Shares in Fyffes rose sharply yesterday after the fruit firm said it was aiming to beat market expectations with its 2005 performance.
In a trading update, the company said it had achieved a "significant increase" in adjusted pretax profits and earnings per share over the first four months of the year. Market conditions have remained favourable for the company's businesses, it said.
Fyffes is now expecting growth of at least 10 per cent in earnings per share for the full year.
The statement was well-received in the market, with Fyffes shares climbing seven cent to close at €2.30.
Fyffes said trading had been particularly strong in continental Europe over the past few months.
Forthcoming interim results will be boosted by a first-time contribution from Everfresh in Sweden, which Fyffes acquired in May last year.
The company said it continued to pursue price increases to deal with the lower margins that have hit business in the UK and the Republic.
It pointed to "significant cost inflation" across the industry.
Analysts believe Fyffes is well-placed to win price increases, with evidence of this coming last month when rival firm, Chiquita, reported firm banana pricing for the start of the year.

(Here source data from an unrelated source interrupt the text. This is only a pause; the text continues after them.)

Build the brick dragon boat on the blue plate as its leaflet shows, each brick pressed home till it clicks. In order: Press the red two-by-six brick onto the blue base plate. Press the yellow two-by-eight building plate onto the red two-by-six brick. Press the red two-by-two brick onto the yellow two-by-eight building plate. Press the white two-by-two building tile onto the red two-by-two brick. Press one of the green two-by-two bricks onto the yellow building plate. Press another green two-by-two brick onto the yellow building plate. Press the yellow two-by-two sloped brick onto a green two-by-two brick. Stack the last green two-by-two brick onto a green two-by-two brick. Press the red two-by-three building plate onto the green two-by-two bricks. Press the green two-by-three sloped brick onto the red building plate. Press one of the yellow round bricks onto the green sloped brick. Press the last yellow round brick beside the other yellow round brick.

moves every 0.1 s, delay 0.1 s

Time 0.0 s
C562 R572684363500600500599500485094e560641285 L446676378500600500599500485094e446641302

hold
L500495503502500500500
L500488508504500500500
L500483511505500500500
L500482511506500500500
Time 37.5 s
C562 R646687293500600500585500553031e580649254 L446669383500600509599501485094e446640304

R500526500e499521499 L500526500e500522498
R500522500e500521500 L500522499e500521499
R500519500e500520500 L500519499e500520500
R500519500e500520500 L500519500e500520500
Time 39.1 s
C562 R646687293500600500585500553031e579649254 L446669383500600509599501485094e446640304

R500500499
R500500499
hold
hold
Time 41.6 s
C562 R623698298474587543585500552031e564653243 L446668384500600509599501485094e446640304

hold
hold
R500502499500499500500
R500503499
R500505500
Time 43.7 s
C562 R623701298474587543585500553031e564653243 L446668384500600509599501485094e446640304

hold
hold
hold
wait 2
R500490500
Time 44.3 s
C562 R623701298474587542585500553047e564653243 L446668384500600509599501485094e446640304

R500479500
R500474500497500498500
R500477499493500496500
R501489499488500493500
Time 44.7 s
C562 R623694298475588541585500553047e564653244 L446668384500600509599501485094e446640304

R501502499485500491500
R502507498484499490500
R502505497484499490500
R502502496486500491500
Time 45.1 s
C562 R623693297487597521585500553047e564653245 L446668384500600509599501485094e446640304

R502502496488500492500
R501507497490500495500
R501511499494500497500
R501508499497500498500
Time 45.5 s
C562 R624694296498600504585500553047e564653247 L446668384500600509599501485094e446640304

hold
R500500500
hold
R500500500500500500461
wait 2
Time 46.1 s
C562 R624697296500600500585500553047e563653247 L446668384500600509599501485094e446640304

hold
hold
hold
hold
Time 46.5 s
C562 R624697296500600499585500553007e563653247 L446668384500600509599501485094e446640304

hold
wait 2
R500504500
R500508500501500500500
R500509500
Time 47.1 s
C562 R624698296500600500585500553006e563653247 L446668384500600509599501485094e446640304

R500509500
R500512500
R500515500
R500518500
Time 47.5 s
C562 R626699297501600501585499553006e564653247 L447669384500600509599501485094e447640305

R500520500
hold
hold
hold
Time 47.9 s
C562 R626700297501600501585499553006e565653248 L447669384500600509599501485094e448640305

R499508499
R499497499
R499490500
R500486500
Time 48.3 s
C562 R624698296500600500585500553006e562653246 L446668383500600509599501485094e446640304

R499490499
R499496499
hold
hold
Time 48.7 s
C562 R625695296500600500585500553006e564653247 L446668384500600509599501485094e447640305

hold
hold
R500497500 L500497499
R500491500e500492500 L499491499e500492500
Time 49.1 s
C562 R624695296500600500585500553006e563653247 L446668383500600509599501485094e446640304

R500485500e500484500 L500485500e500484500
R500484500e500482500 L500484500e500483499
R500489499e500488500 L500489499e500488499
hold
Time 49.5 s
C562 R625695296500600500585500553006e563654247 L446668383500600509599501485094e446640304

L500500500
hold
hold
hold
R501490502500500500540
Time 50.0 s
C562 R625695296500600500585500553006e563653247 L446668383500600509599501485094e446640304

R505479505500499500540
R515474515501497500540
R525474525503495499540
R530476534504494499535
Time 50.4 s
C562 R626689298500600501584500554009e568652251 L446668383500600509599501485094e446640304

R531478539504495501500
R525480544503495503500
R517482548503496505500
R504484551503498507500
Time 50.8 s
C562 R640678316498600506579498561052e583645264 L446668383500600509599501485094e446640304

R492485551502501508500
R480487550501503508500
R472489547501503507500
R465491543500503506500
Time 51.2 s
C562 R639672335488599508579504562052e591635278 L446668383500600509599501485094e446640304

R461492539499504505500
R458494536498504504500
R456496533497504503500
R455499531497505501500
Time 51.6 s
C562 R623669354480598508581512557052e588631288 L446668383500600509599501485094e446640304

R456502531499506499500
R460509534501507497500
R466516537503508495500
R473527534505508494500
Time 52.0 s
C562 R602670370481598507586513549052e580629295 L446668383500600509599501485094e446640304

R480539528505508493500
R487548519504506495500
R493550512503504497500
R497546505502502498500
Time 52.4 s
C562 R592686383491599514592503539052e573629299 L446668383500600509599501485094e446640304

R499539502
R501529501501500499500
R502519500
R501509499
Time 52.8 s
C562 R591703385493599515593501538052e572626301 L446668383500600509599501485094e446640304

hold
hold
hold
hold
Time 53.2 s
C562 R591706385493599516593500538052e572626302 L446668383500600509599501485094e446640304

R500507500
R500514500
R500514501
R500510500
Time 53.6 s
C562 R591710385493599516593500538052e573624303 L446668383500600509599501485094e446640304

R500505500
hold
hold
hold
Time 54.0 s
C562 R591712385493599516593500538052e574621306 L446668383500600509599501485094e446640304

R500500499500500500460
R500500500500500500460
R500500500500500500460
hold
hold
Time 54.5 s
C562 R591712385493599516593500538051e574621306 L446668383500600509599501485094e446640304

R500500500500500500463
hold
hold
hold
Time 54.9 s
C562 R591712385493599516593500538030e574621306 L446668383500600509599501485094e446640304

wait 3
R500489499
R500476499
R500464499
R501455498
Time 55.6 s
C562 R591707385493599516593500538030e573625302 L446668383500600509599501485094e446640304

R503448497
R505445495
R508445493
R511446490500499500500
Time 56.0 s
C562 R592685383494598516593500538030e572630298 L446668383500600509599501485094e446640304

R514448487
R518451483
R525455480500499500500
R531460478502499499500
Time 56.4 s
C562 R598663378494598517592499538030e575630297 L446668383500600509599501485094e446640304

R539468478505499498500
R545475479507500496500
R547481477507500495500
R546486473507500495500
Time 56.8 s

Against this backdrop, earnings upgrades are likely to flow from yesterday's statement. The company yesterday prepared for this by signalling "double-digit" growth for the full year. This forecast is thought to be independent of any exceptional items.
Fyffes has made a number of substantial exceptional gains from property deals over the past few years.
Full-year results can be expected however to include some provision for legal costs in relation to the insider dealing case currently being taken by Fyffes against DCC and Jim Flavin.
These costs amounted to €4.1 million in 2005 but are likely to be considerably higher this year.
The case has now been running for more than four months and is not yet approaching its end.
Fyffes will however be well-placed to receive substantial damages if its challenge is successful.